Skin wrinkles were measured using the SV700 in the R1 to R5 values, and all values in the 7-MEGA^TM group significantly decreased compared to those in the control group after 4 and 12 weeks of intake. The GPDS score, a subjective evaluation of wrinkles, of the 7-MEGA^TM group decreased significantly compared to that of the control group, showing similar trends to the results of skin wrinkle evaluation using the SV700. It can be concluded that wrinkles of the 7-MEGA^TM group improved in both objective evaluation through the SV700 and subjective evaluation through expert judgment.

Skin moisture measured with the corneometer showed significant increases in all values 4 and 12 weeks after intake, consistent with a previous study by Koh et al. [25], which means that oral administration of 7-MEGA^TM contributed to the prevention of skin aging through hydration in both studies.

Transepidermal water loss was measured using the tewameter. Not only was there no significant result at all, but at weeks 4 and 8, the test group showed more transdermal water loss than the control group. Although taking the test food significantly increased the moisture content of the skin itself, oral administration of 7-MEGA^TM did not seem to have prevented the increased loss of moisture. In a previous study using a two-meter TM-300, as in this study, the amount of transdermal water loss in the test group decreased, but it was not significant [25].

Analysis of skin elasticity measured by cutometer in the R2, R5, and R7 values showed that the 7-MEGA^TM group had improved values compared with that of the control group after 12 weeks of intake.

The melanin and erythema index were measured through the same mexameter, but the opposite result was shown. The melanin index in the test group was significantly decreased at 4, 8, and 12 weeks; however, the erythema index of the test group showed no significant differences after 12 weeks. Long-term use of PA prevented melanin pigmentation in the skin but did not seem to increase blood flow in the skin.

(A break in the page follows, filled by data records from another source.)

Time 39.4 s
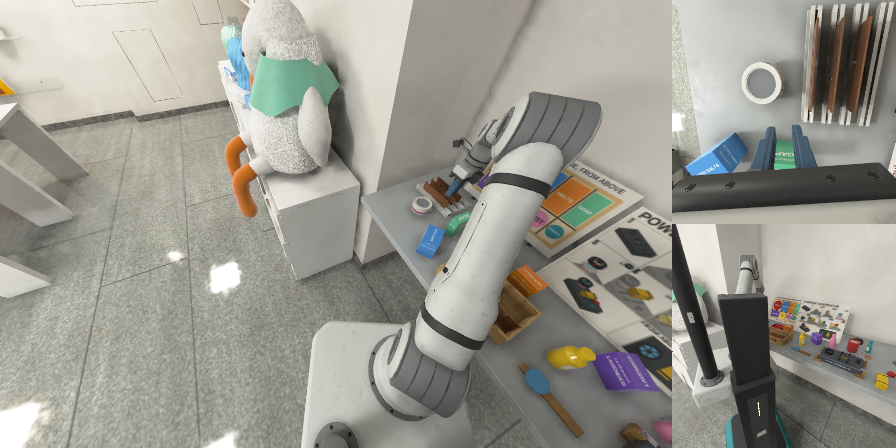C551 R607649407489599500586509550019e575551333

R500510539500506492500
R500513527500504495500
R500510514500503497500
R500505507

In this clinical trial, no significant difference in the incidence of adverse events was observed between the two groups after product consumption, and there were no clinically significant changes in laboratory tests. Therefore, 7-MEGA^TM was considered safe, even for long-term consumption.

5. Conclusions

We conducted a randomized clinical trial for the oral consumption of 7-MEGA^TM, a food manufactured from refined Alaskan pollock fish oil containing omega-7. In the group that consumed 7-MEGA^TM, anti-aging effects on skin, including improvement in wrinkles and skin moisture, loss of elasticity, and reduced melanin and erythema production were observed.

No adverse drug reactions or serious adverse reactions occurred during the study period related to the product. In laboratory tests, changes before and after consumption of the test food were within the normal range, with minimal detectable changes and no significant changes.

In conclusion, 7-MEGA^TM was shown to improve skin health through the skin wrinkle, skin moisturizing, and skin elasticity function improvement effects and the melanin index improvement effect, and had positive safety results, as confirmed through human application tests. It may be considered a safe raw material and may be useful as a skin nutritional supplement.